Learn R Programming

ranger (version 0.11.2)

predict.ranger.forest: Ranger prediction

Description

Prediction with new data and a saved forest from Ranger.

Usage

# S3 method for ranger.forest
predict(object, data, predict.all = FALSE,
  num.trees = object$num.trees, type = "response",
  se.method = "infjack", seed = NULL, num.threads = NULL,
  verbose = TRUE, inbag.counts = NULL, ...)

Arguments

object

Ranger ranger.forest object.

data

New test data of class data.frame or gwaa.data (GenABEL).

predict.all

Return individual predictions for each tree instead of aggregated predictions for all trees. Return a matrix (sample x tree) for classification and regression, a 3d array for probability estimation (sample x class x tree) and survival (sample x time x tree).

num.trees

Number of trees used for prediction. The first num.trees in the forest are used.

type

Type of prediction. One of 'response', 'se', 'terminalNodes', 'quantiles' with default 'response'. See below for details.

se.method

Method to compute standard errors. One of 'jack', 'infjack' with default 'infjack'. Only applicable if type = 'se'. See below for details.

seed

Random seed. Default is NULL, which generates the seed from R. Set to 0 to ignore the R seed. The seed is used in case of ties in classification mode.

num.threads

Number of threads. Default is number of CPUs available.

verbose

Verbose output on or off.

inbag.counts

Number of times the observations are in-bag in the trees.

...

further arguments passed to or from other methods.

Value

Object of class ranger.prediction with elements

predictions Predicted classes/values (only for classification and regression)
unique.death.times Unique death times (only for survival).
chf Estimated cumulative hazard function for each sample (only for survival).
survival Estimated survival function for each sample (only for survival).
num.trees Number of trees.
num.independent.variables Number of independent variables.
treetype Type of forest/tree. Classification, regression or survival.

Details

For type = 'response' (the default), the predicted classes (classification), predicted numeric values (regression), predicted probabilities (probability estimation) or survival probabilities (survival) are returned. For type = 'se', the standard error of the predictions are returned (regression only). The jackknife-after-bootstrap or infinitesimal jackknife for bagging is used to estimate the standard errors based on out-of-bag predictions. See Wager et al. (2014) for details. For type = 'terminalNodes', the IDs of the terminal node in each tree for each observation in the given dataset are returned.
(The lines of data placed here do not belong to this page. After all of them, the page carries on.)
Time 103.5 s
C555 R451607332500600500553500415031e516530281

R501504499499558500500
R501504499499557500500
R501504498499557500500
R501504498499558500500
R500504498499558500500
If type = 'se' is selected, the method to estimate the variances can be chosen with se.method. Set se.method = 'jack' for jackknife after bootstrap and se.method = 'infjack' for the infinitesimal jackknife for bagging.
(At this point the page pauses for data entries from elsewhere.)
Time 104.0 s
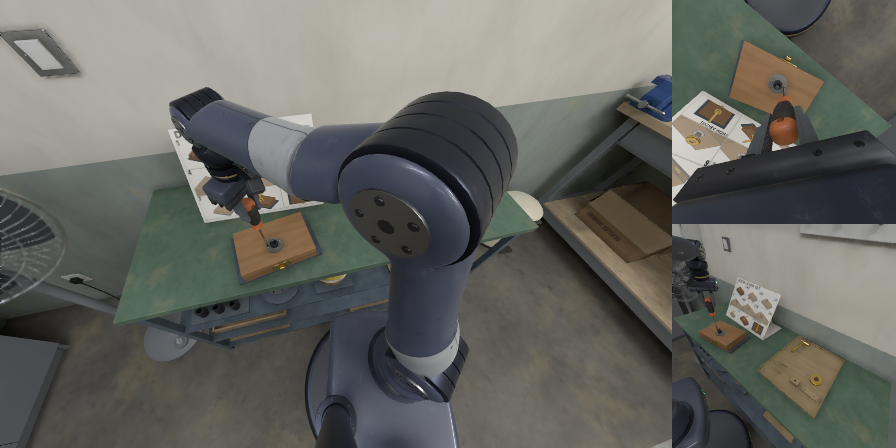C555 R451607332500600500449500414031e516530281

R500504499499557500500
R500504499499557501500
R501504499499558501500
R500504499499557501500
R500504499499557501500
For classification and predict.all = TRUE, a factor levels are returned as numerics. To retrieve the corresponding factor levels, use rf$forest$levels, if rf is the ranger object.

References

  • Wright, M. N. & Ziegler, A. (2017). ranger: A Fast Implementation of Random Forests for High Dimensional Data in C++ and R. J Stat Softw 77:1-17. https://doi.org/10.18637/jss.v077.i01.

  • Wager, S., Hastie T., & Efron, B. (2014). Confidence Intervals for Random Forests: The Jackknife and the Infinitesimal Jackknife. J Mach Learn Res 15:1625-1651. http://jmlr.org/papers/v15/wager14a.html.

See Also

ranger